Children can’t   live here.

” Immediately after he ran to the  crematorium to find Helena’s sister Róžika.

While Wunsch was able to save Róžika by saying  that she worked for him in Canada warehouse,   he could do nothing for her children.

They were murdered in the gas chamber.

The romance between Helena and Franz secretly  continued and Helena was once interrogated and   tortured about their relationship.

However,  she refused to confirm its existence.

She   knew that if she revealed the existence  of the relationship, they both would be   executed.

She would later say: “ There were  moments where I forgot that I was a Jew and   that he was not a Jew and, honestly, in the end  I loved him.

But it could not be realistic.

” The precise nature of their romance that  lasted until the final evacuation of Auschwitz   in January 1945 has never been made clear but  according to some witnesses it was not sexual.

According to Bat-Sheva Dagan, a Holocaust  survivor, the couple never had sex.

As   Dagan later recalled, inmates slept  in bunks stacked on top of each other   in rows of three and it would have been  impossible.

Equally out of the question   was the chance of Citrónová visiting the  officers’ quarters without being caught.

After the war, a former Auschwitz female prisoner  said about Wunsch: “He didn’t do anything bad to   us, but he was sadistic towards men.

Until he  met Helena, he hit and kicked women too but   afterwards it was enough for him to beat only men.

He often beat them with a stick that he carried   with him.

Helena had a positive influence on him  and she tried to make him behave not so cruelly”.

However, after the war one Holocaust  survivor testified that during the   Jewish revolt in Auschwitz, that  occurred on October 7, 1944, Wunsch,   without mercy, shot a 20-year-old Greek Jew.

The relationship ended in January 1945 as  the Soviet Army was approaching Auschwitz.

During their last conversation,  Franz told her: ‘Take care, Helena,   you’ll make it.

I’ve loved you so much’.

Then they kissed long and intimately.

On January 27, 1945, the Soviet  army entered Auschwitz, Birkenau,   and Monowitz and liberated about seven  thousand prisoners, most of whom were ill   and dying.

One of the prisoners liberated  by the Red Army was Helena Citrónová.

However, for the next 27 years she and  Franz Wunsch would not see each other.

After the war Helena married a Zionist activist,  moved together to Israel and had two children.

Wunsch searched for Helena for years, but  Helena avoided the letters that he wrote her.

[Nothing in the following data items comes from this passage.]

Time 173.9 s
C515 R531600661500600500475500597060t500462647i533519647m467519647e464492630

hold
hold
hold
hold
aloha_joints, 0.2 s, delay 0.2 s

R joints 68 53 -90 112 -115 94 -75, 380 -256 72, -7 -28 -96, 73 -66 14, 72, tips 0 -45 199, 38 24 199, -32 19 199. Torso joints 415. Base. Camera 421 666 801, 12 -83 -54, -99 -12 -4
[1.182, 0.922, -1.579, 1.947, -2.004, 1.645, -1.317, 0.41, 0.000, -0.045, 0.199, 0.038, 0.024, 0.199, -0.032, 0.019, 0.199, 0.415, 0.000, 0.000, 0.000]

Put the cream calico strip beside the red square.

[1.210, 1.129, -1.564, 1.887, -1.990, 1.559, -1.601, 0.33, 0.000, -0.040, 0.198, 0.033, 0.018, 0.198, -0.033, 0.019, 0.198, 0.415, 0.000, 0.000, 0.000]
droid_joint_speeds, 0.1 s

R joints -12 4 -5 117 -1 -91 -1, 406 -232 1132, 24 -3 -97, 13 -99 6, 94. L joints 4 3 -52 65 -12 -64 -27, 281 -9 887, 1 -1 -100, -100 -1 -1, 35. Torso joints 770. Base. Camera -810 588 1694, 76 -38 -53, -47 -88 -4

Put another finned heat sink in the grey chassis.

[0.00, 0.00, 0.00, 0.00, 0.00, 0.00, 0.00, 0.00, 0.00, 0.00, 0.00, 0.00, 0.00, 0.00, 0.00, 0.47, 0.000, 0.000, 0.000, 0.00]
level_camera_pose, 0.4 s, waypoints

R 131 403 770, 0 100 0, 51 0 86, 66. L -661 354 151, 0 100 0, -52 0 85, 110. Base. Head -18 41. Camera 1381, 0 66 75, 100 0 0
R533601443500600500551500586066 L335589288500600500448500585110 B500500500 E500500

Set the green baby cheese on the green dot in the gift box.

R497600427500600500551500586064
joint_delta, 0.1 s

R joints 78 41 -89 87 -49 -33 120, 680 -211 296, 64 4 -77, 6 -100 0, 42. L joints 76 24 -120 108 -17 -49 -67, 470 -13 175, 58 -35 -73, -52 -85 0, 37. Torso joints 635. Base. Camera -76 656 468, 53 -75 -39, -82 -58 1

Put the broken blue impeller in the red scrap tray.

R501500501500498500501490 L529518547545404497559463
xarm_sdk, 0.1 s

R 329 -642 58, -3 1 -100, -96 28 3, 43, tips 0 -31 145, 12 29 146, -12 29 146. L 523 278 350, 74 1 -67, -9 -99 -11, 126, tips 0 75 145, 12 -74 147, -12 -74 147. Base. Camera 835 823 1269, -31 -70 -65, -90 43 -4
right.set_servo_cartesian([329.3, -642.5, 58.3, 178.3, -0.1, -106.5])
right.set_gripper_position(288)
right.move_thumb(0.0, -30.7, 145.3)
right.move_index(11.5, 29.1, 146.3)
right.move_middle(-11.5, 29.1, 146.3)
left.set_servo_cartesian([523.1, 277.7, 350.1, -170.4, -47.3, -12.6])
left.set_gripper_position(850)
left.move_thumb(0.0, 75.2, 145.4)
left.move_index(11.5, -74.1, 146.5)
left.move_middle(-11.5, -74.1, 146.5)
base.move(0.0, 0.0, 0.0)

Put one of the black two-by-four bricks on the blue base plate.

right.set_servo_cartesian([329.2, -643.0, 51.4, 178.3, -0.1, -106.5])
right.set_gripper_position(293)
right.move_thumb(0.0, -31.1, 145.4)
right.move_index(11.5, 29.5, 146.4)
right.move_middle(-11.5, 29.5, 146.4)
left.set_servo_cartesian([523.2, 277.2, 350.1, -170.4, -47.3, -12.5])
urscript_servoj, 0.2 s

Wunsch then settled in Austria, got  married and started his own family.

But in 1972, Franz Wunsch, then 50 years old,  was put on trial for war crimes and Helena,   then a married woman and mother of two,  came to testify on his behalf after having   received a desperately written request  from his wife.

She travelled to Vienna
despite threats from Jewish rights activists  because she considered it her duty to outline   the good things that he had done at Auschwitz  but she also confirmed that she had witnessed   him committing crimes against other prisoners.

In court, Helena spoke slowly, without emotion   and not once did she look at Wunsch.

However,  when it came to her sister Róžika’s children,   she could not continue – the words caught in  her throat.

At that moment Wunsch started to   cry and later repented.

He said he had not killed  anyone and regretted having beaten the prisoners.

Despite what the judge called “overwhelming  evidence of guilt” in the participation of mass   murder, Wunsch was acquitted on all counts.

He and Helena never saw each other again.

Franz Wunsch died of natural causes on  23 February 2009.

He was 86 years old.

Helena Citrónová was 84 years old when she  died on 4 June 2007 in Tel Aviv in Israel.

There were many tears shed for Helena Citrónová.